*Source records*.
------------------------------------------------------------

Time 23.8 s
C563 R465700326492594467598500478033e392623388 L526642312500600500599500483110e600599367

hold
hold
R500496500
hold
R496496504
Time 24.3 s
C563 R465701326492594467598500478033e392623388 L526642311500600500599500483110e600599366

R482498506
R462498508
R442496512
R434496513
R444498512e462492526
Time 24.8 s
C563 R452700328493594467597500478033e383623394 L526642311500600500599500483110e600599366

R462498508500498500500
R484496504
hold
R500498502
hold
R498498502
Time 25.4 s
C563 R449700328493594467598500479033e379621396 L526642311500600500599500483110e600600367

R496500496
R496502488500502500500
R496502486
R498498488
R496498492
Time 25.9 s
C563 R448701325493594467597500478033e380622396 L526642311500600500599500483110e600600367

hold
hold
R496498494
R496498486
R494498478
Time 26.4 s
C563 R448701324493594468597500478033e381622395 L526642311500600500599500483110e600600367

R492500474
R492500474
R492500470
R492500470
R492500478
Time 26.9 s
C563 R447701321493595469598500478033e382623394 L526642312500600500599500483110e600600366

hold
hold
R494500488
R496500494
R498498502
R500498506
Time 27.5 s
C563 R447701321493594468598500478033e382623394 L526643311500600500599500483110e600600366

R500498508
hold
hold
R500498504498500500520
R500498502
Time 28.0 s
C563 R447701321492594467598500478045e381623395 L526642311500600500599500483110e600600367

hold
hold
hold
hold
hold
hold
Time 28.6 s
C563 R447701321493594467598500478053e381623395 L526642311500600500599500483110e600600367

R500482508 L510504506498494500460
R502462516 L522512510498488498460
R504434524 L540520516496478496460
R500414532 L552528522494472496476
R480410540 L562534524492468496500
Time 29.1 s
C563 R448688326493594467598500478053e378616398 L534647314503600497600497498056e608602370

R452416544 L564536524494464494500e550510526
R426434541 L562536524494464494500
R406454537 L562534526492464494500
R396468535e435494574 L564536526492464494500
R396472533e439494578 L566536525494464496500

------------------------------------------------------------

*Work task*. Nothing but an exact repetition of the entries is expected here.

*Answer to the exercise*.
Time 23.8 s
C563 R465700326492594467598500478033e392623388 L526642312500600500599500483110e600599367

hold
hold
R500496500
hold
R496496504
Time 24.3 s
C563 R465701326492594467598500478033e392623388 L526642311500600500599500483110e600599366

R482498506
R462498508
R442496512
R434496513
R444498512e462492526
Time 24.8 s
C563 R452700328493594467597500478033e383623394 L526642311500600500599500483110e600599366

R462498508500498500500
R484496504
hold
R500498502
hold
R498498502
Time 25.4 s
C563 R449700328493594467598500479033e379621396 L526642311500600500599500483110e600600367

R496500496
R496502488500502500500
R496502486
R498498488
R496498492
Time 25.9 s
C563 R448701325493594467597500478033e380622396 L526642311500600500599500483110e600600367

hold
hold
R496498494
R496498486
R494498478
Time 26.4 s
C563 R448701324493594468597500478033e381622395 L526642311500600500599500483110e600600367

R492500474
R492500474
R492500470
R492500470
R492500478
Time 26.9 s
C563 R447701321493595469598500478033e382623394 L526642312500600500599500483110e600600366

hold
hold
R494500488
R496500494
R498498502
R500498506
Time 27.5 s
C563 R447701321493594468598500478033e382623394 L526643311500600500599500483110e600600366

R500498508
hold
hold
R500498504498500500520
R500498502
Time 28.0 s
C563 R447701321492594467598500478045e381623395 L526642311500600500599500483110e600600367

hold
hold
hold
hold
hold
hold
Time 28.6 s
C563 R447701321493594467598500478053e381623395 L526642311500600500599500483110e600600367

R500482508 L510504506498494500460
R502462516 L522512510498488498460
R504434524 L540520516496478496460
R500414532 L552528522494472496476
R480410540 L562534524492468496500
Time 29.1 s
C563 R448688326493594467598500478053e378616398 L534647314503600497600497498056e608602370

R452416544 L564536524494464494500e550510526
R426434541 L562536524494464494500
R406454537 L562534526492464494500
R396468535e435494574 L564536526492464494500
R396472533e439494578 L566536525494464496500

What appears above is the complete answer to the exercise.